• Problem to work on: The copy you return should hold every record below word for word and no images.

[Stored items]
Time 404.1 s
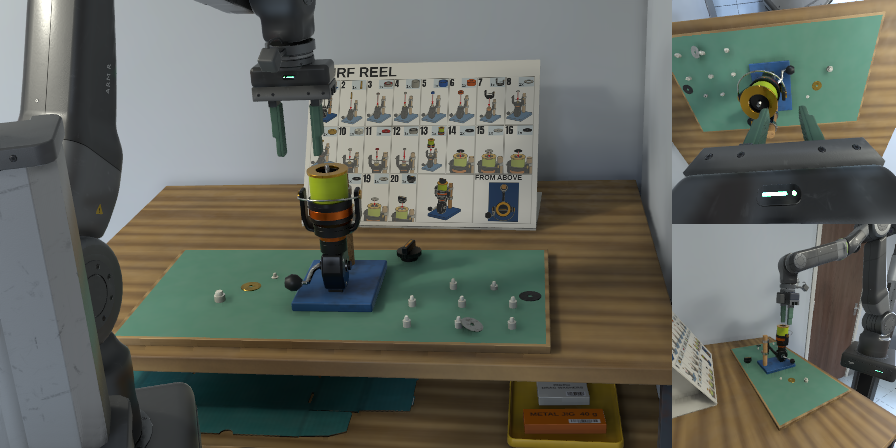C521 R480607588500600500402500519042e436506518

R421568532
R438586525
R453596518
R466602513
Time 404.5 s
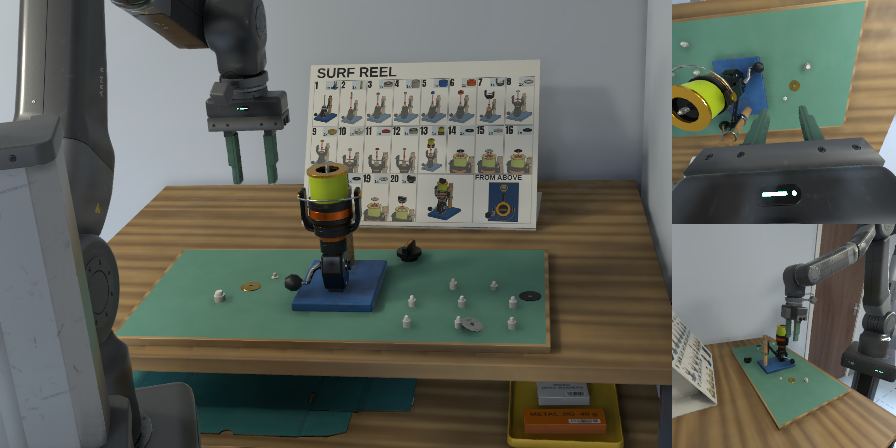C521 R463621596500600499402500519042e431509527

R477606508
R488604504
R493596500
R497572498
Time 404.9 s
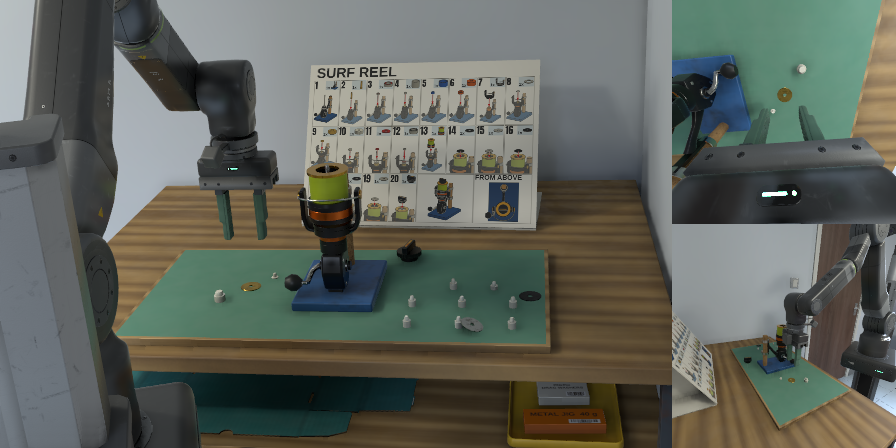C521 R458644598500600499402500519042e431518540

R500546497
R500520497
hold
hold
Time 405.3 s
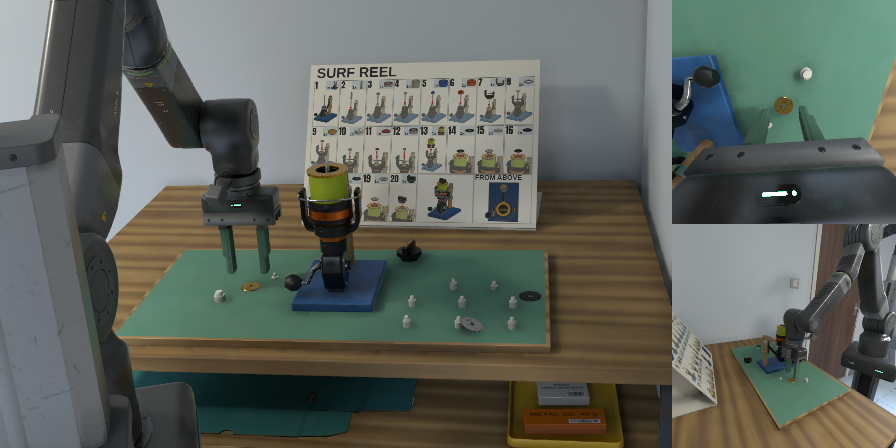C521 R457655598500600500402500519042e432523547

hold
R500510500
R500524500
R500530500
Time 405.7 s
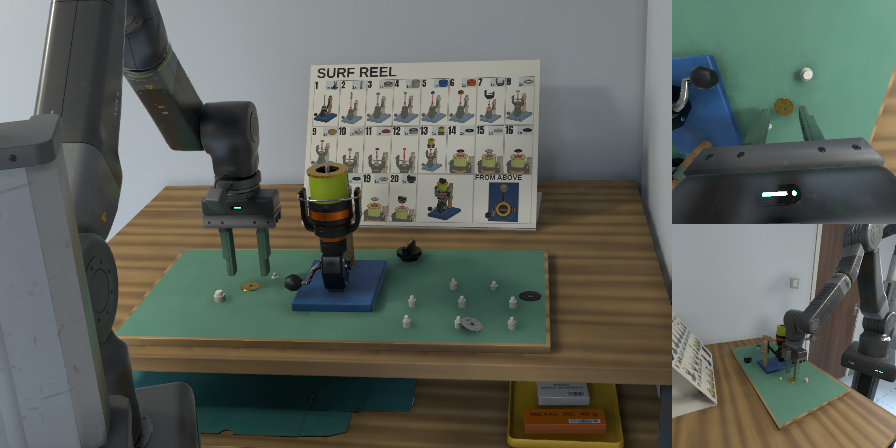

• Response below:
Time 404.1 s
C521 R480607588500600500402500519042e436506518

R421568532
R438586525
R453596518
R466602513
Time 404.5 s
C521 R463621596500600499402500519042e431509527

R477606508
R488604504
R493596500
R497572498
Time 404.9 s
C521 R458644598500600499402500519042e431518540

R500546497
R500520497
hold
hold
Time 405.3 s
C521 R457655598500600500402500519042e432523547

hold
R500510500
R500524500
R500530500
Time 405.7 s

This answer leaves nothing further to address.